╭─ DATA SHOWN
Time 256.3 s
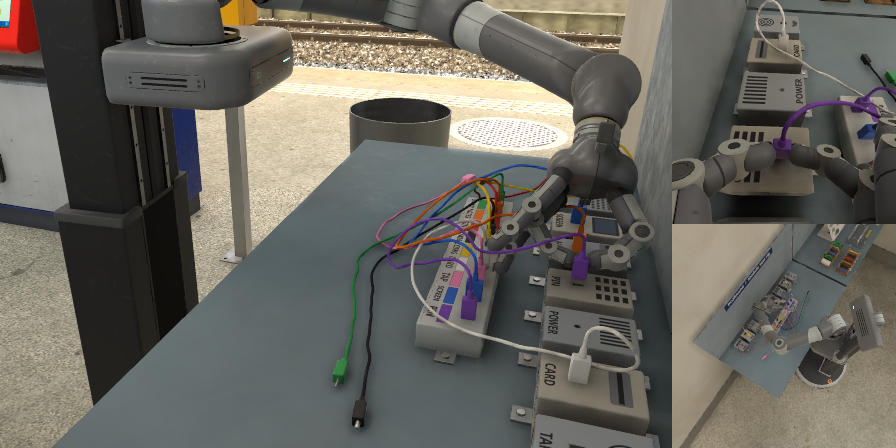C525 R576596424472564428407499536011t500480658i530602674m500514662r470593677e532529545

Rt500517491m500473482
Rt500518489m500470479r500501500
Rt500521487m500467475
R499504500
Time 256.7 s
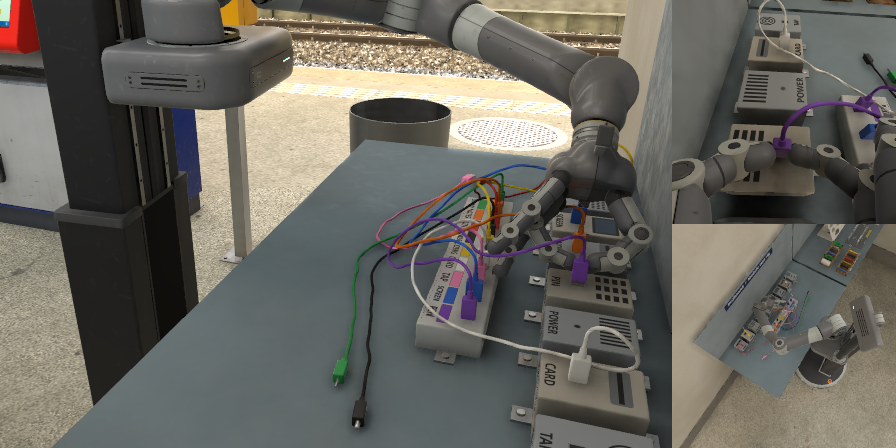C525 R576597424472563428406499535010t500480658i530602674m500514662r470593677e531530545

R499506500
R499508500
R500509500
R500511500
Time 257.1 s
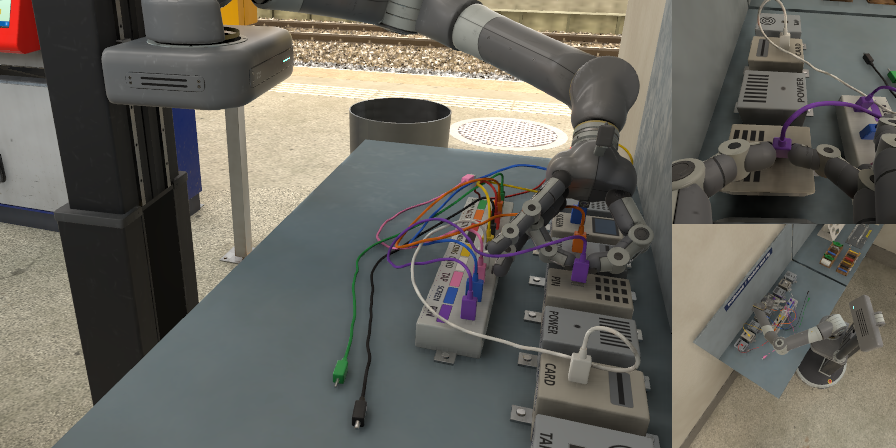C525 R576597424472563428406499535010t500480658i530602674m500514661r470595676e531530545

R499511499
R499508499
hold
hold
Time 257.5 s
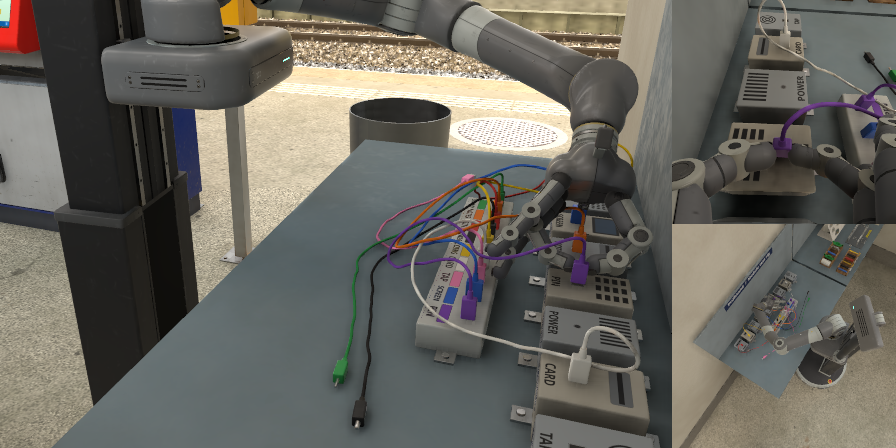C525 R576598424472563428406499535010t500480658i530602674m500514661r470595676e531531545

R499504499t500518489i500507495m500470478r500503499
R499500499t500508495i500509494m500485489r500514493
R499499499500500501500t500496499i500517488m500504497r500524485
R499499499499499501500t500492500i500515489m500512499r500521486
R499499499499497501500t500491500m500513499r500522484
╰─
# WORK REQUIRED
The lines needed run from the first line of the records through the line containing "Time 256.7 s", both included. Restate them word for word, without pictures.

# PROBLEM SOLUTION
Time 256.3 s
C525 R576596424472564428407499536011t500480658i530602674m500514662r470593677e532529545

Rt500517491m500473482
Rt500518489m500470479r500501500
Rt500521487m500467475
R499504500
Time 256.7 s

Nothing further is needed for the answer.